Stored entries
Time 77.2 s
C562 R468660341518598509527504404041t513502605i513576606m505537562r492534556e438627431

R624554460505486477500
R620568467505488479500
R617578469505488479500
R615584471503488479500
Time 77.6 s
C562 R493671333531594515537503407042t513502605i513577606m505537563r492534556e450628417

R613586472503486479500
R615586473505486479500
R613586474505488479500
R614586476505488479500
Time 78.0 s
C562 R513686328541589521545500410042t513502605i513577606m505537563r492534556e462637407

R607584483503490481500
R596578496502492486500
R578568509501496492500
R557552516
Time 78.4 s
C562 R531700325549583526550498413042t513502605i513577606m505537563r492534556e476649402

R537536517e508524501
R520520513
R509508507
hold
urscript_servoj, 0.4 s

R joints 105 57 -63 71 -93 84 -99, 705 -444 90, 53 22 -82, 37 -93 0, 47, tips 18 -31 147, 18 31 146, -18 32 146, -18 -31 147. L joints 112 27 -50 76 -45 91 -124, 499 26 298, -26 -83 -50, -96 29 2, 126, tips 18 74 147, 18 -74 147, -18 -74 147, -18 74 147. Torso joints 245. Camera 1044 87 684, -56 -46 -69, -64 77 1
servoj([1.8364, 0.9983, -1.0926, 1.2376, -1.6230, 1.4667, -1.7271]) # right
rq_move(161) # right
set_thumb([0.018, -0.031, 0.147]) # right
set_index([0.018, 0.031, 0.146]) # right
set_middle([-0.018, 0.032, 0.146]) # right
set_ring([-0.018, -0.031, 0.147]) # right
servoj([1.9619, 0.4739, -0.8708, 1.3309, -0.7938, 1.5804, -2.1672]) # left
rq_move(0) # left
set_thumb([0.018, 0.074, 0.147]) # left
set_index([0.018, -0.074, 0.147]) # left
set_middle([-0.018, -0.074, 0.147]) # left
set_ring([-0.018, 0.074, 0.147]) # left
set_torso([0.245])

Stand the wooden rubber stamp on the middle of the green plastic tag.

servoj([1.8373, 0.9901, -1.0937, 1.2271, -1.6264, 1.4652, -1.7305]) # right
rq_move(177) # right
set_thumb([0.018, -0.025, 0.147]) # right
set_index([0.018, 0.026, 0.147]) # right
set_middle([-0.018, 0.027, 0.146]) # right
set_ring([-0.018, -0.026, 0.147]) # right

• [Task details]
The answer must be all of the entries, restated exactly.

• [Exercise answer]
Time 77.2 s
C562 R468660341518598509527504404041t513502605i513576606m505537562r492534556e438627431

R624554460505486477500
R620568467505488479500
R617578469505488479500
R615584471503488479500
Time 77.6 s
C562 R493671333531594515537503407042t513502605i513577606m505537563r492534556e450628417

R613586472503486479500
R615586473505486479500
R613586474505488479500
R614586476505488479500
Time 78.0 s
C562 R513686328541589521545500410042t513502605i513577606m505537563r492534556e462637407

R607584483503490481500
R596578496502492486500
R578568509501496492500
R557552516
Time 78.4 s
C562 R531700325549583526550498413042t513502605i513577606m505537563r492534556e476649402

R537536517e508524501
R520520513
R509508507
hold
urscript_servoj, 0.4 s

R joints 105 57 -63 71 -93 84 -99, 705 -444 90, 53 22 -82, 37 -93 0, 47, tips 18 -31 147, 18 31 146, -18 32 146, -18 -31 147. L joints 112 27 -50 76 -45 91 -124, 499 26 298, -26 -83 -50, -96 29 2, 126, tips 18 74 147, 18 -74 147, -18 -74 147, -18 74 147. Torso joints 245. Camera 1044 87 684, -56 -46 -69, -64 77 1
servoj([1.8364, 0.9983, -1.0926, 1.2376, -1.6230, 1.4667, -1.7271]) # right
rq_move(161) # right
set_thumb([0.018, -0.031, 0.147]) # right
set_index([0.018, 0.031, 0.146]) # right
set_middle([-0.018, 0.032, 0.146]) # right
set_ring([-0.018, -0.031, 0.147]) # right
servoj([1.9619, 0.4739, -0.8708, 1.3309, -0.7938, 1.5804, -2.1672]) # left
rq_move(0) # left
set_thumb([0.018, 0.074, 0.147]) # left
set_index([0.018, -0.074, 0.147]) # left
set_middle([-0.018, -0.074, 0.147]) # left
set_ring([-0.018, 0.074, 0.147]) # left
set_torso([0.245])

Stand the wooden rubber stamp on the middle of the green plastic tag.

servoj([1.8373, 0.9901, -1.0937, 1.2271, -1.6264, 1.4652, -1.7305]) # right
rq_move(177) # right
set_thumb([0.018, -0.025, 0.147]) # right
set_index([0.018, 0.026, 0.147]) # right
set_middle([-0.018, 0.027, 0.146]) # right
set_ring([-0.018, -0.026, 0.147]) # right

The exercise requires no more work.